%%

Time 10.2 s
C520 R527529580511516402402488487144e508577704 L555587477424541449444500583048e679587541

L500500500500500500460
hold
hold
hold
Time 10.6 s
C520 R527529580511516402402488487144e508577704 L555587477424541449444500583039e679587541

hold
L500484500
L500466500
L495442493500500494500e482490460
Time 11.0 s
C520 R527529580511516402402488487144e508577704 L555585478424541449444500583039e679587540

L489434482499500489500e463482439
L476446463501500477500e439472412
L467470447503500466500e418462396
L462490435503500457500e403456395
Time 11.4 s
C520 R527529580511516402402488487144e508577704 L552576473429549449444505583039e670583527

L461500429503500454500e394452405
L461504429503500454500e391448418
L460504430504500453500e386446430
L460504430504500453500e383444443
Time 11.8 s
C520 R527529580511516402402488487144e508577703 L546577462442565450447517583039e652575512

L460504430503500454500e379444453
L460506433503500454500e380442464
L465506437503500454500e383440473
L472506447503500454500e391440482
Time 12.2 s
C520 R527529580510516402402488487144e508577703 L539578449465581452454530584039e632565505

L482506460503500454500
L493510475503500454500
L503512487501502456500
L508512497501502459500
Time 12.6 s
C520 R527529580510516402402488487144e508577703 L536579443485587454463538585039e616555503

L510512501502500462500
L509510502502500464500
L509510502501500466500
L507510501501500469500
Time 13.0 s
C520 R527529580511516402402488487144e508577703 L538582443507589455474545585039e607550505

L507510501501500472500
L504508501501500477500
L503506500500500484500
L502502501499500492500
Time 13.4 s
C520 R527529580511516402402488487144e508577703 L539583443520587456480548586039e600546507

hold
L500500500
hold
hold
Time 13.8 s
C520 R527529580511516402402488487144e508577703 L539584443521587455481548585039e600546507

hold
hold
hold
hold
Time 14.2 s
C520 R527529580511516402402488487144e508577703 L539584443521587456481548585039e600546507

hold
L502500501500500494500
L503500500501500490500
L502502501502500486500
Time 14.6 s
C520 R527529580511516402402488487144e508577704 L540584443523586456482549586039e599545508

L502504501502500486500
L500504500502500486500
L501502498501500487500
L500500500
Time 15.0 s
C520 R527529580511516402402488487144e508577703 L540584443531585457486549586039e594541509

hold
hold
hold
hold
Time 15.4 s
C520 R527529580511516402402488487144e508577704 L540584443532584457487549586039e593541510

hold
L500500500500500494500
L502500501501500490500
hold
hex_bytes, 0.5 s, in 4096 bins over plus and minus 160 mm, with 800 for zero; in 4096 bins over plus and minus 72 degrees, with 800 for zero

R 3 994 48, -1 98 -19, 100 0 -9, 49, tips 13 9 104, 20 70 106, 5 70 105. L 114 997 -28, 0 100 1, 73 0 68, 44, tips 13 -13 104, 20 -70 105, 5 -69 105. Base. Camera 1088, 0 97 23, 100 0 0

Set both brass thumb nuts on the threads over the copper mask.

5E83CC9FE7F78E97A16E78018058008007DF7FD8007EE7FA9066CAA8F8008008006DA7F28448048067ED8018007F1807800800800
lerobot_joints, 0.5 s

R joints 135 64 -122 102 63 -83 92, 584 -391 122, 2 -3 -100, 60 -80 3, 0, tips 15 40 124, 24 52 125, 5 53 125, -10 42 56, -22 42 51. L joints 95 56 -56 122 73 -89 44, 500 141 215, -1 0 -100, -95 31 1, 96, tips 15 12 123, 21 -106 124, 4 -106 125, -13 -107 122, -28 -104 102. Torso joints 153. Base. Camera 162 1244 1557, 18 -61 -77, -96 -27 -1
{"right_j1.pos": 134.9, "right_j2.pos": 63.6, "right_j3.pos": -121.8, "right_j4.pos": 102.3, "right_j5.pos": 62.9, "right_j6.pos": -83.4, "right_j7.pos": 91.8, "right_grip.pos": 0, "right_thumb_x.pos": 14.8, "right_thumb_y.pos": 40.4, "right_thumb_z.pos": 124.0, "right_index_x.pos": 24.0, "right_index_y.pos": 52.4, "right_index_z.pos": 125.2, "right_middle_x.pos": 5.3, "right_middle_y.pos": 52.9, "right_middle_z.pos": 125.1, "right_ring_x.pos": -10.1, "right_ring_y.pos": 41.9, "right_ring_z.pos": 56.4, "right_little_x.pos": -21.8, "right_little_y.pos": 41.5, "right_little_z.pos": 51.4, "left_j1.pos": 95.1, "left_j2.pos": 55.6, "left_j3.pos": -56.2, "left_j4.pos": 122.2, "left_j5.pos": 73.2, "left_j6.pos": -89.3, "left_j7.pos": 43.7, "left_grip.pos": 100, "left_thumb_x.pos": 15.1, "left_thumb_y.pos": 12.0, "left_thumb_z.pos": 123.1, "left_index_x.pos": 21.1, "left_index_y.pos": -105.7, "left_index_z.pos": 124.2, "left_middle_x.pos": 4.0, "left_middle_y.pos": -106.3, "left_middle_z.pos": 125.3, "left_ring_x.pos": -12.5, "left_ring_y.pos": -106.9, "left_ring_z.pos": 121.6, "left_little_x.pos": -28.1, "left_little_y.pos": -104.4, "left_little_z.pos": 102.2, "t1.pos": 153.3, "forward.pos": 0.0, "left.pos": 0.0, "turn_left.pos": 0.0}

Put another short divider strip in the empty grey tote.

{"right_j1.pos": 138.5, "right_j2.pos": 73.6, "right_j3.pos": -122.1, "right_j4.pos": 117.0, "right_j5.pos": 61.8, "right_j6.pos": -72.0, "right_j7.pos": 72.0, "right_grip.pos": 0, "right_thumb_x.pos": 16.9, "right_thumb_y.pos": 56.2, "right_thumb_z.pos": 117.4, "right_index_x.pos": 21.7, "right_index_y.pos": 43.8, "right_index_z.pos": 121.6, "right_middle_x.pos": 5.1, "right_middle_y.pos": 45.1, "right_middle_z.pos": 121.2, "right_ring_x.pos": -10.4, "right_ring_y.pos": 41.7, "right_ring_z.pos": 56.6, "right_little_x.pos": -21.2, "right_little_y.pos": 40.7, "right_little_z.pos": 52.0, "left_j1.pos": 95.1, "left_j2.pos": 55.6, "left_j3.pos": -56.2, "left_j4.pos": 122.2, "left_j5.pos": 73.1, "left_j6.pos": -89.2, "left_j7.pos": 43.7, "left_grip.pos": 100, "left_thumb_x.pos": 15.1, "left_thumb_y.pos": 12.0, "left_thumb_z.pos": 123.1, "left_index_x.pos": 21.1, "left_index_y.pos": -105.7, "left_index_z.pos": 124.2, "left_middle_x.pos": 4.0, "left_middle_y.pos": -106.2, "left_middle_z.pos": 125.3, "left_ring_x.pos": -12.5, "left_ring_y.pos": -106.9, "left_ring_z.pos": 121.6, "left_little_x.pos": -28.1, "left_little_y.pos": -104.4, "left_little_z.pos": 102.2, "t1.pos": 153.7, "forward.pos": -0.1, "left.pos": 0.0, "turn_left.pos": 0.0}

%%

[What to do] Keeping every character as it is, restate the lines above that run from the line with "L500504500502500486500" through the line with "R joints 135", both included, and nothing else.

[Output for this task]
L500504500502500486500
L501502498501500487500
L500500500
Time 15.0 s
C520 R527529580511516402402488487144e508577703 L540584443531585457486549586039e594541509

hold
hold
hold
hold
Time 15.4 s
C520 R527529580511516402402488487144e508577704 L540584443532584457487549586039e593541510

hold
L500500500500500494500
L502500501501500490500
hold
hex_bytes, 0.5 s, in 4096 bins over plus and minus 160 mm, with 800 for zero; in 4096 bins over plus and minus 72 degrees, with 800 for zero

R 3 994 48, -1 98 -19, 100 0 -9, 49, tips 13 9 104, 20 70 106, 5 70 105. L 114 997 -28, 0 100 1, 73 0 68, 44, tips 13 -13 104, 20 -70 105, 5 -69 105. Base. Camera 1088, 0 97 23, 100 0 0

Set both brass thumb nuts on the threads over the copper mask.

5E83CC9FE7F78E97A16E78018058008007DF7FD8007EE7FA9066CAA8F8008008006DA7F28448048067ED8018007F1807800800800
lerobot_joints, 0.5 s

R joints 135 64 -122 102 63 -83 92, 584 -391 122, 2 -3 -100, 60 -80 3, 0, tips 15 40 124, 24 52 125, 5 53 125, -10 42 56, -22 42 51. L joints 95 56 -56 122 73 -89 44, 500 141 215, -1 0 -100, -95 31 1, 96, tips 15 12 123, 21 -106 124, 4 -106 125, -13 -107 122, -28 -104 102. Torso joints 153. Base. Camera 162 1244 1557, 18 -61 -77, -96 -27 -1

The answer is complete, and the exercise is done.